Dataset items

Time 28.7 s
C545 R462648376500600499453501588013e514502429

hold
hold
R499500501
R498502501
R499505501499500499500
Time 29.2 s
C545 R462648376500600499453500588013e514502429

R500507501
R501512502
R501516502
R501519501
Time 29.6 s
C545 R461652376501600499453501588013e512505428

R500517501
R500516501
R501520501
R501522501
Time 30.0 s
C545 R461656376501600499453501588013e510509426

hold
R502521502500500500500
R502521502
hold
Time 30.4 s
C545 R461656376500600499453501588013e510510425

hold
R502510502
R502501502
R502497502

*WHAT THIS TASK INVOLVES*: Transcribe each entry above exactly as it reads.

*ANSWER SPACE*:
Time 28.7 s
C545 R462648376500600499453501588013e514502429

hold
hold
R499500501
R498502501
R499505501499500499500
Time 29.2 s
C545 R462648376500600499453500588013e514502429

R500507501
R501512502
R501516502
R501519501
Time 29.6 s
C545 R461652376501600499453501588013e512505428

R500517501
R500516501
R501520501
R501522501
Time 30.0 s
C545 R461656376501600499453501588013e510509426

hold
R502521502500500500500
R502521502
hold
Time 30.4 s
C545 R461656376500600499453501588013e510510425

hold
R502510502
R502501502
R502497502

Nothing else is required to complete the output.